Cranston
Cranston schools will appeal dismissal of Caruolo suit
01:00 AM EDT on Wednesday, August 27, 2008
CRANSTON –– School Committee Chairman Michael A. Traficante said yesterday he expects the committee to appeal a Superior Court decision rejecting the schools’ $4.5-million lawsuit against City Hall.
But at least two members of the committee said it might be time to give up the legal fight for a boost in local education aid and begin the painful process of cutting school programs.
“I don’t think I’m in favor of an appeal,” said Andrea M. Iannazzi. “I think the dispute has gone on long enough.”
Steve Stycos echoed Iannazzi’s comments, though both said they would remain open to an appeal to the state Supreme Court.
The panel is scheduled to meet tomorrow night and is expected to discuss the matter in closed session.
School officials filed the lawsuit, known as a Caruolo action, in May. In it, they contended that the $125.3 million the City Council appropriated for the district in the 2007-2008 fiscal year was not enough to adequately run the schools.
Judge Judith C. Savage rejected the lawsuit in a sharply worded ruling Monday, finding the district had “blatantly failed to comply” with a number of legal prerequisites to filing the Caruolo action and criticizing the district’s financial management.
The ruling leaves a hole in the district budget that could range from $4.1 million to $9 million, depending on the outcome of a detailed audit of district finances and programs.
That reality has district officials weighing cuts they had put off for months in the hopes of a legal victory.
“It’s going to be devastating for 11,000 schoolchildren,” Traficante said.
School Committee members said they are already weighing mid-year cuts to middle school sports and an increase in the number of students who would have to walk to school.
They said they could also leave empty about six vacancies spread among elementary guidance counselors, social workers, school psychologists and speech pathologists.
That move would save the district some $600,000, according to Raymond L. Votto Jr., the district’s chief operating officer.
Traficante talked of mid-year layoffs or furloughs for non-certified employees such as bus drivers or secretaries. And he said the cash-strapped district will ask its labor unions for money-saving concessions –– even though it has little to offer in return.
Stycos said the district should also consider charging a charter school, the New England Laborers’/Cranston Public Schools Construction Career Academy, for a series of in-kind services.
Committee members said they could not chop a popular enrichment program for gifted students in the middle of the school year because they were past a statutory deadline to warn teachers of possible layoffs.
But the program, the Enrichment Project in Cranston (EPIC), could be on the chopping block for the 2009-10 school year.

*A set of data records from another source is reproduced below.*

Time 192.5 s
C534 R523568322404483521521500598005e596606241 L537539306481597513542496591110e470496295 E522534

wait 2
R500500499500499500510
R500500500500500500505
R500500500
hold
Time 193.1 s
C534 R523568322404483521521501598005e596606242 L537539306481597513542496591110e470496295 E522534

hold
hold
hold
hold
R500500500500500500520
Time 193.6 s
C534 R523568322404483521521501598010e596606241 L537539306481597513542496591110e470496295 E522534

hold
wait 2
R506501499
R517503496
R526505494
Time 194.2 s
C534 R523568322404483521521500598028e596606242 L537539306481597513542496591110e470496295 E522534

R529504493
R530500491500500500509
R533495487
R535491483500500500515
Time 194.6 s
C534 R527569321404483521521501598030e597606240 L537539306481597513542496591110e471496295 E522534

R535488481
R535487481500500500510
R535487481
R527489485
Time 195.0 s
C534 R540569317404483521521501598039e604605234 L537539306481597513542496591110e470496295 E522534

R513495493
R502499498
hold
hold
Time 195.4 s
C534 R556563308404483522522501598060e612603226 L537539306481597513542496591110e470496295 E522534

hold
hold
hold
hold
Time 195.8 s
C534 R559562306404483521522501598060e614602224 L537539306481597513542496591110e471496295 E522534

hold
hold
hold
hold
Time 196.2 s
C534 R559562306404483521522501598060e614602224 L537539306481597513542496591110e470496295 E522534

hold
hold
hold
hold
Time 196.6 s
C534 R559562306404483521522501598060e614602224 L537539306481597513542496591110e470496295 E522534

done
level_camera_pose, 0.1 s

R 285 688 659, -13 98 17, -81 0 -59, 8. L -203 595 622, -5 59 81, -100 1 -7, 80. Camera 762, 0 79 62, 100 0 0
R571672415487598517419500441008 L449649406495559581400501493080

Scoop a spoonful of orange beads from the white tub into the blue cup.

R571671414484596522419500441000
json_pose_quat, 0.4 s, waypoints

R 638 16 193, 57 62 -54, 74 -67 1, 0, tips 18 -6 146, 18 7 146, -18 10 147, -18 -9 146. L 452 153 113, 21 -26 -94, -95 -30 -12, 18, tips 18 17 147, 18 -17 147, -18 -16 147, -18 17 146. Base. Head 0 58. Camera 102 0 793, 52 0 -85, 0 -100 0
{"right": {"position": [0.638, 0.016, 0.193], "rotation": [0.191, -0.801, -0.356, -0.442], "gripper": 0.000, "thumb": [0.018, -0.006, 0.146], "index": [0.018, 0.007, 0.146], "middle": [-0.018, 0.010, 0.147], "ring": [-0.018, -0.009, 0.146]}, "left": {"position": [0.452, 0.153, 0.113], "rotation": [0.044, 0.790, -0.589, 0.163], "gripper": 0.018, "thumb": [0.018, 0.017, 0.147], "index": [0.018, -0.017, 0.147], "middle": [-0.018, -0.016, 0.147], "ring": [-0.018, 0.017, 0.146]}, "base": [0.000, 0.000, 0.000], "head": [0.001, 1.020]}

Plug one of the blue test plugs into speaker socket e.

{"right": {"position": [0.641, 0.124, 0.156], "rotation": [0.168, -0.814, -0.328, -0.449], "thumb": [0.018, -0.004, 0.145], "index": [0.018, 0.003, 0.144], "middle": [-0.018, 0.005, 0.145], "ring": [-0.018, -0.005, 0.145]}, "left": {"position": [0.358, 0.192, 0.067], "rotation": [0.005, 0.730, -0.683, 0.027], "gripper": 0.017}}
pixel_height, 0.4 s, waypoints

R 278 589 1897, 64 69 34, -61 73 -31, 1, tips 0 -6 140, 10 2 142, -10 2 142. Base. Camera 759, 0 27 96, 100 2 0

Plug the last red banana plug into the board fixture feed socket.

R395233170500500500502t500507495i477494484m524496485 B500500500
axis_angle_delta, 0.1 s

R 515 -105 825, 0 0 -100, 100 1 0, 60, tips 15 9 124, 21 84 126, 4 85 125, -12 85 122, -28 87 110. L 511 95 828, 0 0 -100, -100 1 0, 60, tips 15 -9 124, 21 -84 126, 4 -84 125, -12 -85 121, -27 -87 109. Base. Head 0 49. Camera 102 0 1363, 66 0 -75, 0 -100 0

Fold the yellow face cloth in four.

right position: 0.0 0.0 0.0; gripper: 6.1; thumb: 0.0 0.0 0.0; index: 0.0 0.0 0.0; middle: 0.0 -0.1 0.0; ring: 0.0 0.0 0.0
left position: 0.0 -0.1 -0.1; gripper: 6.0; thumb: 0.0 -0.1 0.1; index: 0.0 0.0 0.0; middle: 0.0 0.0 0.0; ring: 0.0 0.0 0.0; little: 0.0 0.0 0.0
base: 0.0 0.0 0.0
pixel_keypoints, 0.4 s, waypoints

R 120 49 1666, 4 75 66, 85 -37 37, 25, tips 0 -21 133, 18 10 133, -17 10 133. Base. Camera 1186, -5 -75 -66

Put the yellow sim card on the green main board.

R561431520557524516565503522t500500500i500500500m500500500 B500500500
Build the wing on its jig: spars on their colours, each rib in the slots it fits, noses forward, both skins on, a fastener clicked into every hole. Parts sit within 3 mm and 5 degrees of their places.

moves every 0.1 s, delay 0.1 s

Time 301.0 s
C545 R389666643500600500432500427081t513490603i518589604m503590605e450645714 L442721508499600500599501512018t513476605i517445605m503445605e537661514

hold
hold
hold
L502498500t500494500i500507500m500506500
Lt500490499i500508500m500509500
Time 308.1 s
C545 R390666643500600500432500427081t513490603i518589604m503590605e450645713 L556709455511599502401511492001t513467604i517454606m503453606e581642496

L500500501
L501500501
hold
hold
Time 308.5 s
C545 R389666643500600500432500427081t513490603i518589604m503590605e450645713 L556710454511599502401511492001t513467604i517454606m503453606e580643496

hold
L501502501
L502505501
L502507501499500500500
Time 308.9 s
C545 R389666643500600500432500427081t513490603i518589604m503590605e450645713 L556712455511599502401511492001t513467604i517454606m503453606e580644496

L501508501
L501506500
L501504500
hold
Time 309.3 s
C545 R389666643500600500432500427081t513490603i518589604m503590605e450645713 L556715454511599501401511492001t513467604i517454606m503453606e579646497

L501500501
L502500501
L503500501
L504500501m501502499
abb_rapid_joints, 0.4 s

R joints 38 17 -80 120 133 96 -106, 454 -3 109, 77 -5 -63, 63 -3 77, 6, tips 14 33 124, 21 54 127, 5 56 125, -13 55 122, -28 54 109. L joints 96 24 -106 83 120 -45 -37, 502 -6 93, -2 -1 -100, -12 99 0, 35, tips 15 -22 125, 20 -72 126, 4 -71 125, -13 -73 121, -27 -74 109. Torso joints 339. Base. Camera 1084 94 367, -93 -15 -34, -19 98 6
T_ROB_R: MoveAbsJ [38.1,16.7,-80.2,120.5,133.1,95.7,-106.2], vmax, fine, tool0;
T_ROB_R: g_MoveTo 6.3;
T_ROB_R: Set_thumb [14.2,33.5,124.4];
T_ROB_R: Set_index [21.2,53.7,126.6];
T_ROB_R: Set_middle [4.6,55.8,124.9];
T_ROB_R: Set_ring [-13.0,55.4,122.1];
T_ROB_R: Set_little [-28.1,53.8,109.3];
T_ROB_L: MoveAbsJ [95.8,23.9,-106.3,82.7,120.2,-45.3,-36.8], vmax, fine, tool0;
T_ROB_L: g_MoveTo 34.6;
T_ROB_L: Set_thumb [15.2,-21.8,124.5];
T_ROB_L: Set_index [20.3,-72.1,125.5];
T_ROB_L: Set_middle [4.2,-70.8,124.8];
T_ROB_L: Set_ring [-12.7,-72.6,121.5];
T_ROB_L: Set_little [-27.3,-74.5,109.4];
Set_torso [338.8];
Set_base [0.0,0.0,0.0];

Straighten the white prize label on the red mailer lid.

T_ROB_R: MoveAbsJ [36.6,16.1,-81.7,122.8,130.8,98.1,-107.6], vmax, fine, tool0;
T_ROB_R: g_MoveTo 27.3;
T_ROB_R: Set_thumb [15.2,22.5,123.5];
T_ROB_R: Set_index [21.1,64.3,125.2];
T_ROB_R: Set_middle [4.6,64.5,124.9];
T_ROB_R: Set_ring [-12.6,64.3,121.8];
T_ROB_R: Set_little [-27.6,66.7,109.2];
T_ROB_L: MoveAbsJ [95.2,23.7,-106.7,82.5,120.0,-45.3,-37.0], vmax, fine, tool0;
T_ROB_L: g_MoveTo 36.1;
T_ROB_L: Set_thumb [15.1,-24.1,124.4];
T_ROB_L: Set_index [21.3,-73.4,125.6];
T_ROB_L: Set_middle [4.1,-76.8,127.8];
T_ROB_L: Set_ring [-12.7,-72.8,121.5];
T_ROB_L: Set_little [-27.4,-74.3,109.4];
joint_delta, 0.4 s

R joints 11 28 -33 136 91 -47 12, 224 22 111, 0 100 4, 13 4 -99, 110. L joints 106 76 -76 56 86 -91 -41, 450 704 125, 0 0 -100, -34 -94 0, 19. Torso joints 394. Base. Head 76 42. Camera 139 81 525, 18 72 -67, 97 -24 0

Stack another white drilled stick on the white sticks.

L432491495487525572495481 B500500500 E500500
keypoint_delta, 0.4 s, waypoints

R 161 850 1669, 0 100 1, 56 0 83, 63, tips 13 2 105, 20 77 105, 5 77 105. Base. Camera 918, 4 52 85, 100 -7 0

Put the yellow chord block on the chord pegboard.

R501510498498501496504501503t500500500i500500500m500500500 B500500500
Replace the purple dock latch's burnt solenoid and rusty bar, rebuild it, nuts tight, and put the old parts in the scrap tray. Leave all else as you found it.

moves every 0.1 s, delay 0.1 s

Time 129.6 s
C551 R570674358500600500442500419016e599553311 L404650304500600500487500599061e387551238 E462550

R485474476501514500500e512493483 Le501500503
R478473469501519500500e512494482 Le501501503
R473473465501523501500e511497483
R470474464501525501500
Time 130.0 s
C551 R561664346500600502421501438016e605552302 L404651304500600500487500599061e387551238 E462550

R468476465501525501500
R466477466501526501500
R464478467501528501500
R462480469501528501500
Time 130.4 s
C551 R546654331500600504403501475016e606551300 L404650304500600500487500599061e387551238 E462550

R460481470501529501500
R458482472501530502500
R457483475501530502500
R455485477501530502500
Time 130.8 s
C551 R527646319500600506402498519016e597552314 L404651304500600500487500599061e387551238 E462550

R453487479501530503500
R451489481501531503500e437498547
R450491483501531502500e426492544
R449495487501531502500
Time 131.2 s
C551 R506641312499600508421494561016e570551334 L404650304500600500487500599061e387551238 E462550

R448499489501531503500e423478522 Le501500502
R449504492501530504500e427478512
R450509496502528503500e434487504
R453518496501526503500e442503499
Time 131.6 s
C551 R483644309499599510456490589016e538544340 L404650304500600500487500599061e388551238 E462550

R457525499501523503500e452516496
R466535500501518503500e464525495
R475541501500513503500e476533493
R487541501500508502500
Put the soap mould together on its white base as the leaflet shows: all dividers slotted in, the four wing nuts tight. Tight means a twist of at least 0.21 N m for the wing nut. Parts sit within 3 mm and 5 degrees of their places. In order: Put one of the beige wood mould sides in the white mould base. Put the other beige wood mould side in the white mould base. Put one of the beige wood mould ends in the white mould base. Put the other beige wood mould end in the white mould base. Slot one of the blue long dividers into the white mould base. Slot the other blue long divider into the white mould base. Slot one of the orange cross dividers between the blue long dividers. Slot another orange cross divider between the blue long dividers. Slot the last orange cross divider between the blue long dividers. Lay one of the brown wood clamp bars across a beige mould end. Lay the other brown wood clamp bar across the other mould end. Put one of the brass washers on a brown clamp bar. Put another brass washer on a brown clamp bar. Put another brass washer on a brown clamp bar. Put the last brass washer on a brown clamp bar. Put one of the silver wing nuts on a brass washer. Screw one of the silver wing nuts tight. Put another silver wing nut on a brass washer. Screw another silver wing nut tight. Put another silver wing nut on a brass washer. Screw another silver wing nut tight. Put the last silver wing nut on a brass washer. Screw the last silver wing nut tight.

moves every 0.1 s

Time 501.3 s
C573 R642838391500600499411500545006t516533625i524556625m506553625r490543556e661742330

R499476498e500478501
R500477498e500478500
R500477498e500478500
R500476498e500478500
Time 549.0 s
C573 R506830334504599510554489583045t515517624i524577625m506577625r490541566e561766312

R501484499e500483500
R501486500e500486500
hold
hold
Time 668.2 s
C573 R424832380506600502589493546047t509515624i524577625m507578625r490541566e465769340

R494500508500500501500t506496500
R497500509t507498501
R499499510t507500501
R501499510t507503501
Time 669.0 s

Committee members acknowledged that all these cuts would probably not amount to the sort of savings the district would have to effect if the Caruolo ruling stands.
And even those who said they were reluctant to pursue an appeal disputed portions of Savage’s decision.
For instance, the judge blasted the schools for filing their lawsuit in May, just a month before the end of the fiscal year.
She even suggested the district had waited until its money had all but run out in a bid to force a court award for more cash.
The schools, she wrote, should have been doing more to contain costs and less to prepare a lawsuit.
Stycos said he was part of a minority faction on the School Committee that pushed for more cuts before the 2007-08 fiscal year began.
But he said the judge’s assertion that the schools did not do much to cut costs once the school year began was “fair.”
Still, Stycos said there was no calculated attempt to delay the Caruolo filing until late in the fiscal year.
“I don’t think there was a conscious effort to, ‘Oh, let’s put this off,’ ” he said.
Iannazzi agreed. And she argued that the delays came because the schools were trying to work out a settlement with the city –– led on by a mayor who kept suggesting he would come up with the money for an agreement.
Mayor Michael T. Napolitano said he discussed a settlement, but made it clear that he would provide the cash only if the schools proved they were entitled to the money. The district never made the case, he said.
Iannazzi added that the committee made all its decisions based on the advice of financial consultants and lawyers.
District lawyers, who are scheduled to meet with administrators and financial consultants this morning to discuss the schools’ next steps, did not return calls for comment yesterday.